Introduction/Experiment

            The study’s authors designed the study to better understand error rates associated with the comparison of fired cartridge casings. They stated that the problem with previous studies is that they did not include independent sample sets that would allow unbiased determination of the false-positive and/or false-negative rates. So, this study sets out to resolve this issue.

            Two hundred and eighty-four (284) participants were given fifteen (15) test sets to examine. Twenty-five (25) Ruger SR9s were used to create the samples for the test sets, and each firearm fired 200 cartridges to break them in before sample collection. Each handgun fired 800 cartridges in total for the test sets.
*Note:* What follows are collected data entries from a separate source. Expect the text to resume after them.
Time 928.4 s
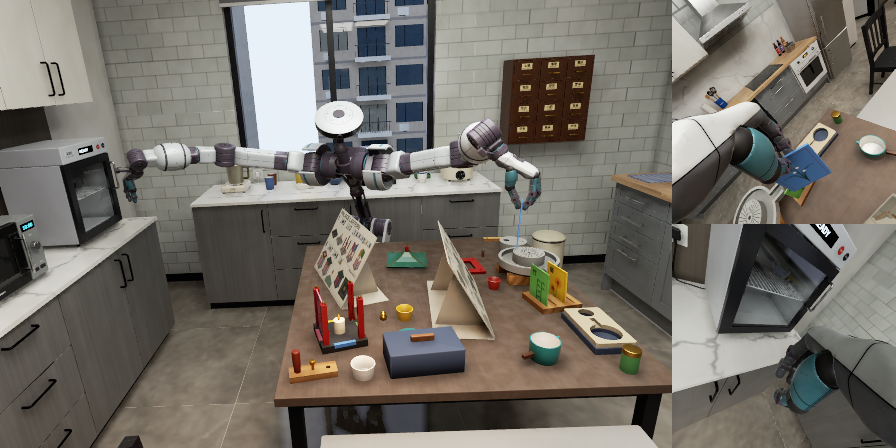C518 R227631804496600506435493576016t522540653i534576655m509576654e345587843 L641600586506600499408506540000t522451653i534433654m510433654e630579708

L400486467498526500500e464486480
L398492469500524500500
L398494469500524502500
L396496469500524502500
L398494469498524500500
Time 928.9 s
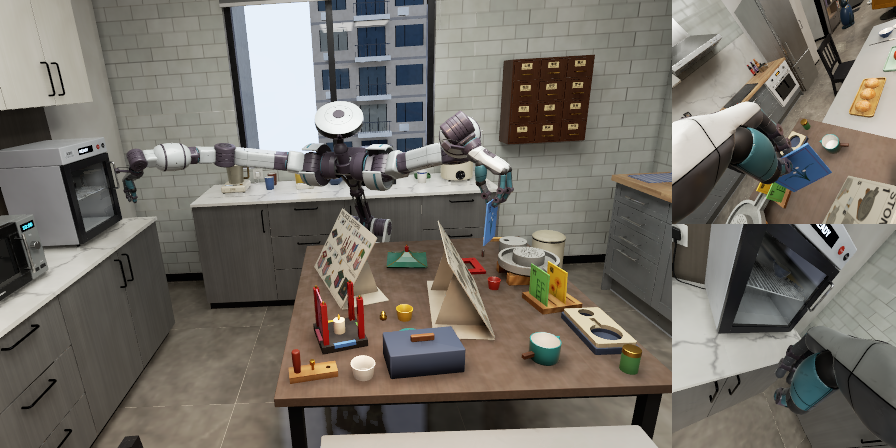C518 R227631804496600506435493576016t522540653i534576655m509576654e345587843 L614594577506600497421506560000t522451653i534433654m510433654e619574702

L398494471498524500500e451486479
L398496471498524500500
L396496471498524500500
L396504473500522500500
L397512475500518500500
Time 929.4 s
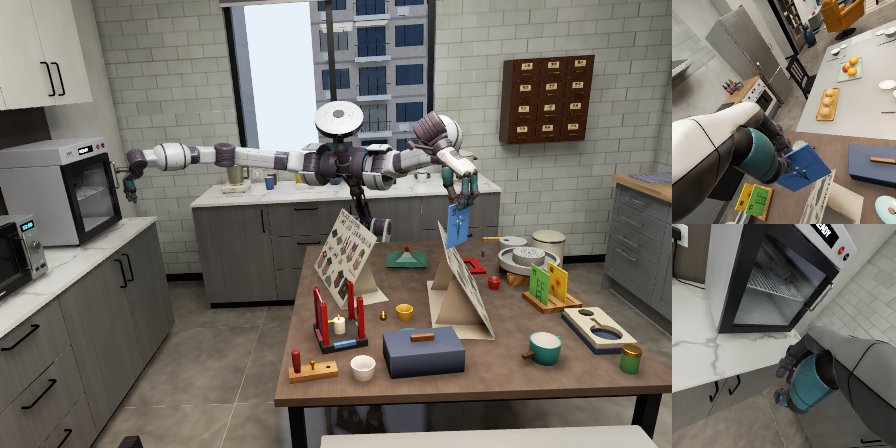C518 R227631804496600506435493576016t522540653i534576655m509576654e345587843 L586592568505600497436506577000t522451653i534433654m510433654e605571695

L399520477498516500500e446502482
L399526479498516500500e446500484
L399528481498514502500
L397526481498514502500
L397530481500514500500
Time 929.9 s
In the test sets, no source firearm was repeated in a single test packet, except in the case when a test set was meant to be the same source comparison. The sets included 3 knowns to compare to a single questioned casing. For all the participants five (5) of the test sets were from known same-source firearms, and ten (10) of the test sets were from known different-source firearms.  In addition to the results, the participants had to record the quality of the known samples, which allowed the authors to calculate a poor mark production rate. This rate was examined to avoid cherry-picking well-marked samples for the test sets, which usually draws criticism as making the test sets too easy. The authors also asked the participants not to use their laboratory peer review process, which allowed the error rates to reflect the individual examiner.

Results

False Negative

            Out of the two hundred and eighty-four (284) participants, only two hundred and eighteen (218) returned completed responses. Out of the completed responses, 3% accounted for self-employed individuals. In total, thousand and ninety (1090) true same-source comparisons were made, where only four (4) comparisons were labeled elimination and eleven (11) were labeled inconclusive. The false elimination rate was calculated to be 0.3670% with the Clopper-Pearson exact 95% confidence interval calculated to be 0.1001%-0.9369%. Two (2) of the four (4) false eliminations were made by the same examiner, therefore 215 out of 218 examiners did not make a false elimination. When factoring in inconclusive with false elimination the error rate increases to 1.376% with the corresponding 95% confidence interval calculated to be 0.7722%-2.260%.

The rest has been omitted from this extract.